Bayer Schering Healthcare is being integrated faster than planned. The financial rewards are expected to be greater for the group as a whole.

Bayer said on Tuesday that it expected its underlying EBITDA (earnings before interest, tax depreciation and amortisation) margin to sales to be more than 22% in 2009 – it was 19.3% last year. The guidance for this year was raised also – to more than 20%.

While MaterialScience and CropScience are doing their bit, it is the better than expected performance of healthcare that matters.

“The strengths of all four [healthcare] divisions make Bayer HealthCare a growth engine for the entire Bayer Group,” Bayer management board chairman Werner Wenning said.

“Both the Schering acquisition and the strong performance of the consumer health business are contributing to an increased profitability,” he added.

The impact of the Schering acquisition on Bayer should not be underestimated.

Bayer has upped the expected synergy savings from combining the two drugs groups: to €800m ($107m) a year from €700m a year. It expects to achieve 80% of the synergies by the end of 2008.

Schering has given Bayer new impetus. In ethical drugs it is key to the development of a leading international business. Bayer’s drug discovery in future will focus on four areas: Oncology, cardiology, women’s healthcare and diagnostics imaging.

Pharmaceuticals research & development spending will be between 15% and 17% of the division’s sales, Bayer says. A re-evaluated new drugs pipeline has seen 20 pipeline projects cut.

Bayer says it is currently the number two global over-the-counter consumer healthcare company. The value of its strong brands - eight of them have sales of more than €100m a year each - is the basis for future success.

The group has been buoyed through the difficult times in healthcare by MaterialScience but faces the inevitability of a turndown for the business.

Cyclicality was once a big issue for the pharmaceuticals, agrochemicals and chemicals conglomerate. It will be once again when MaterialScience hits more difficult times.

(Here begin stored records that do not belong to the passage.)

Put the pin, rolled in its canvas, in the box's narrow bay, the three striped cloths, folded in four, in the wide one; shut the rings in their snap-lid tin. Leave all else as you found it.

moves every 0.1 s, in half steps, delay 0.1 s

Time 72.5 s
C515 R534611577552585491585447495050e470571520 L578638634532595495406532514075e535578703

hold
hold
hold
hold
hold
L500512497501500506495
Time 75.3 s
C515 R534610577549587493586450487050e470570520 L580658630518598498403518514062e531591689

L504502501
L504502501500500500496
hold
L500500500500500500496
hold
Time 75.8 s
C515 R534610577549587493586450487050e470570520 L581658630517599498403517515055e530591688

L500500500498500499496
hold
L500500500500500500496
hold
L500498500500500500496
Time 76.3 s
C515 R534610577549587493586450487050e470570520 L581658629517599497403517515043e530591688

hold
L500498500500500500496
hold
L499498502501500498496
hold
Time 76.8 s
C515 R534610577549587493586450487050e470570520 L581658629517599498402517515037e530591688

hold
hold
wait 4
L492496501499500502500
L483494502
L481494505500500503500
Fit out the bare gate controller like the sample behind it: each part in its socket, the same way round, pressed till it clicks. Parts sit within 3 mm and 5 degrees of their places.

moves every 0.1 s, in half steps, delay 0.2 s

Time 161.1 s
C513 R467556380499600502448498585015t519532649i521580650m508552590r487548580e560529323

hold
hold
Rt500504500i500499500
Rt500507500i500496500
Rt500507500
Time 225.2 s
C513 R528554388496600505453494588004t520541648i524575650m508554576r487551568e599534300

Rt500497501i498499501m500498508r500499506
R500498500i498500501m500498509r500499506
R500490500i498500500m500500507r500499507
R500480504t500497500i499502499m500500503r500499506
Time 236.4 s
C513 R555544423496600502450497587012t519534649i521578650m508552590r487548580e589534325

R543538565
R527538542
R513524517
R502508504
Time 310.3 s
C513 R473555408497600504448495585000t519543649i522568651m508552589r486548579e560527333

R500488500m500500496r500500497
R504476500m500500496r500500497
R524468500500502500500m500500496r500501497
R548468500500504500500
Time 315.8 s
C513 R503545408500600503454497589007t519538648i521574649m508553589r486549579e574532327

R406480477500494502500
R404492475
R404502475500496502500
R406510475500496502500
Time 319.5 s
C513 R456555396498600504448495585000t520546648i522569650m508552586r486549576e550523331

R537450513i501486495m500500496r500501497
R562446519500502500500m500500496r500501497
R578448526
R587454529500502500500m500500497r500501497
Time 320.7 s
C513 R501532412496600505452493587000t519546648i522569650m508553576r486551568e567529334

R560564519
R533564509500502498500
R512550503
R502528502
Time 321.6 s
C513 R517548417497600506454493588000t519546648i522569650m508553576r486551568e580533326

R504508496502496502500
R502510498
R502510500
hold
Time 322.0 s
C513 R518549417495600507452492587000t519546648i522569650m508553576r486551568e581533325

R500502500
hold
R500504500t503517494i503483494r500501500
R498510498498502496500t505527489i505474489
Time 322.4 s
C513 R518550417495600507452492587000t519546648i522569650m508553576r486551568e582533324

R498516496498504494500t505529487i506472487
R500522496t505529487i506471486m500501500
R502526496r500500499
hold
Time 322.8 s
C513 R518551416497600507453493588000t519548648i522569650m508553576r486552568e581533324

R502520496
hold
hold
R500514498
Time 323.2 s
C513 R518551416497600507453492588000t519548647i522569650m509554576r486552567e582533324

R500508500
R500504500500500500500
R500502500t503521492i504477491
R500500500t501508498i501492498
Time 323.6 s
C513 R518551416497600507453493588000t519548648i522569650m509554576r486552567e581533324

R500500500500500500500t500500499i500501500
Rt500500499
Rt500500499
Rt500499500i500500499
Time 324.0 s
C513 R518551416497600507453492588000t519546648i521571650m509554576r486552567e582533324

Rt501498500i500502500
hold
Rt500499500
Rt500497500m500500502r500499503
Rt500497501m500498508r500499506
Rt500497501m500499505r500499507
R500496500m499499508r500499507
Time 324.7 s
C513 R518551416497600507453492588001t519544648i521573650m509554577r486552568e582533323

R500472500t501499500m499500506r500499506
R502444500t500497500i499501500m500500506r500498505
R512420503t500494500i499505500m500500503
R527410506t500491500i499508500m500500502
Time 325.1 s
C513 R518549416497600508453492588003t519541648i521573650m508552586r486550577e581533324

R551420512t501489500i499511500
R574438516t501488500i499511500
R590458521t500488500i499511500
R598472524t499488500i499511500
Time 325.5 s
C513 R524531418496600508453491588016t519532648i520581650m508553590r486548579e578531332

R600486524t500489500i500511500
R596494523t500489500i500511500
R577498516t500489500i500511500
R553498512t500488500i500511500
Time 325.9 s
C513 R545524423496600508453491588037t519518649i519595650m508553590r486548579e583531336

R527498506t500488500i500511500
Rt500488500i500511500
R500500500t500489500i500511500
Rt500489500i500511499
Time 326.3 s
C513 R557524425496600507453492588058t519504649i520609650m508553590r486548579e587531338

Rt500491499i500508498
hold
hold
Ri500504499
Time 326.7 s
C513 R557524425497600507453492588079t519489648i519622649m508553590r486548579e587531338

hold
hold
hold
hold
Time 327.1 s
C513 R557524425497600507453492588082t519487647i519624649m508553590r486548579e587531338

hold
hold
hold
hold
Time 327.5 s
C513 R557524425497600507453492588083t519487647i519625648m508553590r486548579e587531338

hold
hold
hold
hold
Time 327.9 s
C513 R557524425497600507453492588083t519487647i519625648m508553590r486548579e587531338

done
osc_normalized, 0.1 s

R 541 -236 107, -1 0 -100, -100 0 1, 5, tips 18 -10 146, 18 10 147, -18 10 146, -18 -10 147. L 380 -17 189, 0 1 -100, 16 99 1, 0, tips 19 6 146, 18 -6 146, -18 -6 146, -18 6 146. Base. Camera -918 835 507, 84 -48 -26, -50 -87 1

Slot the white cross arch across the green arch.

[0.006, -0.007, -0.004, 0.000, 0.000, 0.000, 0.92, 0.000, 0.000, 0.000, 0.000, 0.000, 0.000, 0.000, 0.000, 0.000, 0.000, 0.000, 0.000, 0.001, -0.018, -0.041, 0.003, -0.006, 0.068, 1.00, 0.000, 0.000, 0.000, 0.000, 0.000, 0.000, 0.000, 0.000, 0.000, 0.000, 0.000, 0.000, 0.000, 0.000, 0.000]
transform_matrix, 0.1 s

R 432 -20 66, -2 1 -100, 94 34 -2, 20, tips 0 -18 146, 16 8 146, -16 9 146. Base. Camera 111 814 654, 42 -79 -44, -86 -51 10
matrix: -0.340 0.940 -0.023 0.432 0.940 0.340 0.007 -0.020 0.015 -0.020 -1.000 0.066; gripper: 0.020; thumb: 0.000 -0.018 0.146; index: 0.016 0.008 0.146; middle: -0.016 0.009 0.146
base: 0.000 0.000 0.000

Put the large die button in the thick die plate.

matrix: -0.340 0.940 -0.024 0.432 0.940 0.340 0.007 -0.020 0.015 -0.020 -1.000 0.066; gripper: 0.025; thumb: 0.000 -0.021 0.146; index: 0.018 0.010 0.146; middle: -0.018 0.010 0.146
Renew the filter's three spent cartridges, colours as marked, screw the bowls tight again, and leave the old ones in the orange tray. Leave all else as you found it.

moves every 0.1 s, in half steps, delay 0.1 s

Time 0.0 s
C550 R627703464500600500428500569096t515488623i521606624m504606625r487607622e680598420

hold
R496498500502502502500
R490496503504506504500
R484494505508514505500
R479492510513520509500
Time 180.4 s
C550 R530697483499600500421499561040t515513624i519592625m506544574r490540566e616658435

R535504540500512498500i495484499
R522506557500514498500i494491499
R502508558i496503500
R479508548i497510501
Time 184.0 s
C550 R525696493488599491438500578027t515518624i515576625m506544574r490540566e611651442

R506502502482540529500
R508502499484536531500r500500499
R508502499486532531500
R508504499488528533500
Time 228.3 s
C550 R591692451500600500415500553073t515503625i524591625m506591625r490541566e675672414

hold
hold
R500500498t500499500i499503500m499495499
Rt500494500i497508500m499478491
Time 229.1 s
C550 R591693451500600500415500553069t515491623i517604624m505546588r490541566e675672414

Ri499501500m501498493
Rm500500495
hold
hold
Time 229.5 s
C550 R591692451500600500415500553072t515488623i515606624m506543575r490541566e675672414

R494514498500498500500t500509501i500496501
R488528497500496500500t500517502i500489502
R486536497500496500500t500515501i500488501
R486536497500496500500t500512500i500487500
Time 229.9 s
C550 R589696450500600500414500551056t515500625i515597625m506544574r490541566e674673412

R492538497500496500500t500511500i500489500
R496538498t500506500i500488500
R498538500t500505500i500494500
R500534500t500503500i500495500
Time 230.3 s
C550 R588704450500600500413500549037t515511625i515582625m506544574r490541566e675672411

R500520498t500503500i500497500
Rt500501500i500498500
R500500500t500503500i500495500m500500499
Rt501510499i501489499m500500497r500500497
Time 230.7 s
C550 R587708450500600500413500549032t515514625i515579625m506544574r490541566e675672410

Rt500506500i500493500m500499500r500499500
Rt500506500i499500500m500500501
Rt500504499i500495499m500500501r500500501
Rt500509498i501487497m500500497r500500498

It is not possible to look too far ahead in MaterialScience where raw material costs and capacity issues loom large. The company indicated back in April that it expected second quarter earnings to be flat compared with the second quarter of 2006 following a difficult start to the year.

But Bayer is as forward-looking in its materials segment as it is elsewhere.

“Innovation must be an integrated component of all corporate activities and must go clearly beyond the development of new products and applications,” Bayer MaterialScience chairman Patrick Thomas said at a news conference showcasing Bayer innovations destined for the big K plastics fair in Frankfurt this October.

“By setting up largely independent; highly specialized business entities, we can ensure a powerful customer focus while at the same time maintaining a high level of flexibility in our business decisions,” he said.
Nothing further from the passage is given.